Retooling Detroit’s old industries and advancing its new ones will take public money, and the feds are the only ones with money to give these days. But Washington already spends heavily on Detroit--$18.4 billion went to the city and the surrounding county in 2008. This money, however, isn’t invested with any broader purpose, a sense of how all this spending can add up to something grander. A better return on federal investments will take a functioning local government as well as leadership in suburban counties that is willing to collaborate closely with the city. And, with so much sclerosis, change will only emerge with a strong hand from above. State and federal governments should place the city’s most dysfunctional agencies in receivership as a quid pro quo for federal investment--a milder version of the federal takeover of Washington, D.C., in the 1990s. These higher-level governments should also insist that the city and its suburbs end their wasteful bickering and act as one on issues that naturally cross borders, like transportation and the environment. The region’s elected officials should be strongly encouraged to replicate the metropolitan mayors’ caucuses in Chicago and Denver, or a strong metropolitan transportation and land-use agency, as in Portland or Minneapolis. Business will never have faith in Detroit with local government in its current condition and with the metropolis so riven by old city-suburb divisions.

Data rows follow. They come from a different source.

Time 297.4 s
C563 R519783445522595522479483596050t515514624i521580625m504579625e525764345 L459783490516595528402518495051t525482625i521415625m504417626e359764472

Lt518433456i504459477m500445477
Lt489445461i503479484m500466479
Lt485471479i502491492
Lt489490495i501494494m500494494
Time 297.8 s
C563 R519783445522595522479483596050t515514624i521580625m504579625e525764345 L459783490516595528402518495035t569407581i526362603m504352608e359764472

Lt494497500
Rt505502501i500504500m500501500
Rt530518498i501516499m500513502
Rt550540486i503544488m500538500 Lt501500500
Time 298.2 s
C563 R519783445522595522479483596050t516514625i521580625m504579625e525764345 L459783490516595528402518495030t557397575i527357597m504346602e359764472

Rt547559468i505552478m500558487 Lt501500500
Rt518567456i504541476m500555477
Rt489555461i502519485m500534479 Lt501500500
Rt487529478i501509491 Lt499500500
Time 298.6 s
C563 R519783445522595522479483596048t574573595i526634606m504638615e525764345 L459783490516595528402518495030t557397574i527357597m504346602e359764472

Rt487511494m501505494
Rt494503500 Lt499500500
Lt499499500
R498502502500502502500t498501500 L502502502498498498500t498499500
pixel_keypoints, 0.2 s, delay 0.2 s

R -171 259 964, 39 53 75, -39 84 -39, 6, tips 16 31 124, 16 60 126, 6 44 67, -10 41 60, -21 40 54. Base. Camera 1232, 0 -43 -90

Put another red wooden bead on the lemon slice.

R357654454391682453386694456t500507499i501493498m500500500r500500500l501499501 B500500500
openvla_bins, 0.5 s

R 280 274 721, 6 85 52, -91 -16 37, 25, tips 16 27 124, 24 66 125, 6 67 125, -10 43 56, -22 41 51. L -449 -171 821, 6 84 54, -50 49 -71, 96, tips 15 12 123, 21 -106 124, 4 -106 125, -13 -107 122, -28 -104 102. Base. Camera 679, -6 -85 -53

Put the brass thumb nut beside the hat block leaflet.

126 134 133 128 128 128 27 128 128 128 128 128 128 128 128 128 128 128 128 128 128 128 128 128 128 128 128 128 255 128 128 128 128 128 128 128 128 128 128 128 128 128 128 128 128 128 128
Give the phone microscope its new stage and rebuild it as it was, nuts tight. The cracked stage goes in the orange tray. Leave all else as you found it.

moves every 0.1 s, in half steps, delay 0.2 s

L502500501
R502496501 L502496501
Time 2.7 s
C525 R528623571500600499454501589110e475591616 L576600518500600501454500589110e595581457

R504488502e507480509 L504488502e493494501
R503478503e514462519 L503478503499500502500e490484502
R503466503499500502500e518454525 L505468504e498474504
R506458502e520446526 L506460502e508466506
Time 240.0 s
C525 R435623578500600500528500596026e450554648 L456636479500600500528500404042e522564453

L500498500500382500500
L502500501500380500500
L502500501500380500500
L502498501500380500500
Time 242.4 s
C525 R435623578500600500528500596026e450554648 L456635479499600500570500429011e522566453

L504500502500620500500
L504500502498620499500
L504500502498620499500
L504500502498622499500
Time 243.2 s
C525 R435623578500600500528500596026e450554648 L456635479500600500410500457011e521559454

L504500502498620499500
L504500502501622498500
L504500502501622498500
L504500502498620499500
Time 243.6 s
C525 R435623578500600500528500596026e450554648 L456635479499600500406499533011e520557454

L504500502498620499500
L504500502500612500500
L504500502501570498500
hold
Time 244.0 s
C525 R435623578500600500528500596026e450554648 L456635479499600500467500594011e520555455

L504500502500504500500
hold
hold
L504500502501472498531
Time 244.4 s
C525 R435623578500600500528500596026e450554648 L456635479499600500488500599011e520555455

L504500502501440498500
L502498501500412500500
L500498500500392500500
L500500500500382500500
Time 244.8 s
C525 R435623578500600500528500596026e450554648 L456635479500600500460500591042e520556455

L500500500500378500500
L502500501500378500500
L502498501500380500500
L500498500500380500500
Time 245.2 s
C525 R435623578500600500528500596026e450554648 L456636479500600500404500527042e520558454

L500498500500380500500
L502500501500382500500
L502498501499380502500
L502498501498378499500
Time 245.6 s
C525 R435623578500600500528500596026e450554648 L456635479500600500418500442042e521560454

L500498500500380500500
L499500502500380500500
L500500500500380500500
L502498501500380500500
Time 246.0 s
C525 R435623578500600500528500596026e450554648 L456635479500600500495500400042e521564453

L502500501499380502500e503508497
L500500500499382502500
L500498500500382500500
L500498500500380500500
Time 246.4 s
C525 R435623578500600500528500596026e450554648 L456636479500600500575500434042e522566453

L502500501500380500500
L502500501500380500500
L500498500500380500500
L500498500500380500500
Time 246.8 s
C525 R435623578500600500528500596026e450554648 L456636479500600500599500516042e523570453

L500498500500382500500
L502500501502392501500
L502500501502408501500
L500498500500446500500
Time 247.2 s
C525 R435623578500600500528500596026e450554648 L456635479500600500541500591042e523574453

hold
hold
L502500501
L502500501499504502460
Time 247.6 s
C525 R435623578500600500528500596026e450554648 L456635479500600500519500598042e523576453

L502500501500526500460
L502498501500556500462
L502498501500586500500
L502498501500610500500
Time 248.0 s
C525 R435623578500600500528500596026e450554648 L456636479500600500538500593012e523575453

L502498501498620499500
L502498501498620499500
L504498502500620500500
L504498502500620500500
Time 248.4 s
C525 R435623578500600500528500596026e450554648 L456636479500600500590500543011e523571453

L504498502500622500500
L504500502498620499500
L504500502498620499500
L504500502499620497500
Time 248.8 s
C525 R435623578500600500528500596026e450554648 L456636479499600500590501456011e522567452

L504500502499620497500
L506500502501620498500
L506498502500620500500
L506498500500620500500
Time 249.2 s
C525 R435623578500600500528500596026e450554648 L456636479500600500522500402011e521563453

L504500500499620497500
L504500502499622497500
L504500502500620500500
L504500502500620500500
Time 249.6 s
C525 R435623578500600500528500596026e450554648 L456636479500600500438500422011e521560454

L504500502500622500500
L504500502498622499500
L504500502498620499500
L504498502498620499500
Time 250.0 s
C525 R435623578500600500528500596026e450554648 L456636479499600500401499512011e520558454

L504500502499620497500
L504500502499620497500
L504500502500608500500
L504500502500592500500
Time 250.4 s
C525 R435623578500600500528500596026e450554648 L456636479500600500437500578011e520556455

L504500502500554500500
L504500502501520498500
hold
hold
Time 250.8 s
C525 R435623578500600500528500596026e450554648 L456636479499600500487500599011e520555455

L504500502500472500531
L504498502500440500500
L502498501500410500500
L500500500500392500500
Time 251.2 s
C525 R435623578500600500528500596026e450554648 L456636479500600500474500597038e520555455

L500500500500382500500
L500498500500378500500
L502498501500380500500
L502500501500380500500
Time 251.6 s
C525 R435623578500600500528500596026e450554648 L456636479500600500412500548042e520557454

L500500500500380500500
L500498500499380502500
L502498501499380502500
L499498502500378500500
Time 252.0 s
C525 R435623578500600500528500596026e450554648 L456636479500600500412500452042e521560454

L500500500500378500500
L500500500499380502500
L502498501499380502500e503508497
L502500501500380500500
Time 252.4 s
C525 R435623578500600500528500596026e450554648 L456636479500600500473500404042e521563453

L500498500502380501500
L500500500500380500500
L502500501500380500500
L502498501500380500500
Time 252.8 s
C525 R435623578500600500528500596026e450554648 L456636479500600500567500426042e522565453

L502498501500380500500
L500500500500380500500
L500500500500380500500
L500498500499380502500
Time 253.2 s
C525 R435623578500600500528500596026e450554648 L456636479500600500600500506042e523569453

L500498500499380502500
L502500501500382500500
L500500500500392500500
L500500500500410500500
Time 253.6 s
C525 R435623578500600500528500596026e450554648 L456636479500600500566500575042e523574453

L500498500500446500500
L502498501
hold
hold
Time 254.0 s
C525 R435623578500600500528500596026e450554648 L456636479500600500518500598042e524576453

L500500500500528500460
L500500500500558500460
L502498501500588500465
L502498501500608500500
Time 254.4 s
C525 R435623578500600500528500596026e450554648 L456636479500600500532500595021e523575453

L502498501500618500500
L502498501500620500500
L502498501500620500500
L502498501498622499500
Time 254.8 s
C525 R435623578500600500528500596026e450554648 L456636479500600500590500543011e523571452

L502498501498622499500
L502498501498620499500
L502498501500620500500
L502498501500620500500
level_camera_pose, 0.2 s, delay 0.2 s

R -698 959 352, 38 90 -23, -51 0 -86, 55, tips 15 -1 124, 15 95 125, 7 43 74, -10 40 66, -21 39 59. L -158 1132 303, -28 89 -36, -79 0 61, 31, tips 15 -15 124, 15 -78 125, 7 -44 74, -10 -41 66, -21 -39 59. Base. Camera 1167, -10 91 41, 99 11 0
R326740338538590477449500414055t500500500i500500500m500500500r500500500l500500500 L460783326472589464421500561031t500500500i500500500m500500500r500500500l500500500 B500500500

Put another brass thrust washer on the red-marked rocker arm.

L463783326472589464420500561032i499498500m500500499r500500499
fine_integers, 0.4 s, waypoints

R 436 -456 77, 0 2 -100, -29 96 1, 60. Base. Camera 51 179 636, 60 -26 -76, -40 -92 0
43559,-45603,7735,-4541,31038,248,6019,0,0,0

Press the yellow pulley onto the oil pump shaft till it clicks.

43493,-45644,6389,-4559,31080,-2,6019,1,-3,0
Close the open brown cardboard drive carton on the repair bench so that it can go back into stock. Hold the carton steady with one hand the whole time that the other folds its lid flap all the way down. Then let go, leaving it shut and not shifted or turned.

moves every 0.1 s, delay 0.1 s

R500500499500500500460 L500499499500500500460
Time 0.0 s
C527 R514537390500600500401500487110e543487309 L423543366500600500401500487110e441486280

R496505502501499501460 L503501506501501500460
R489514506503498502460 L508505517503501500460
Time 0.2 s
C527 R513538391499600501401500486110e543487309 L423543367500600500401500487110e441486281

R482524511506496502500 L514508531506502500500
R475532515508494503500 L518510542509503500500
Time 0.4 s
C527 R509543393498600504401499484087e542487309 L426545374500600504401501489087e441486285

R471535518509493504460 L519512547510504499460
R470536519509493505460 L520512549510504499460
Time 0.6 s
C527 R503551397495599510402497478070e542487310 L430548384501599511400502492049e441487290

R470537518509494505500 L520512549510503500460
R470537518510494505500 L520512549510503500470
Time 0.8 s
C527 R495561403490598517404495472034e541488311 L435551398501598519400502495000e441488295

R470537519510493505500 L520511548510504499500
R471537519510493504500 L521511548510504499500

The point of Turin is that dramatic reform in local and metropolitan governance, coupled with strategic interventions from above, catalyzes market revival. Turin reoriented manufacturing with smart, subtle, and relatively minimal government interventions. And there are plenty of opportunities like this in Detroit. The metropolitan region is packed with companies that supplied parts to the Big Three. Because of the current credit desert, these companies should receive low-interest loans that allow them to reconfigure their plants to produce parts that can be sold to the international auto market--or for other types of machinery. And local government (or NGOs, even) can play the role of industrial planner. That is, they can look across the map and find instances where research institutions and manufacturers should collaborate on new ventures.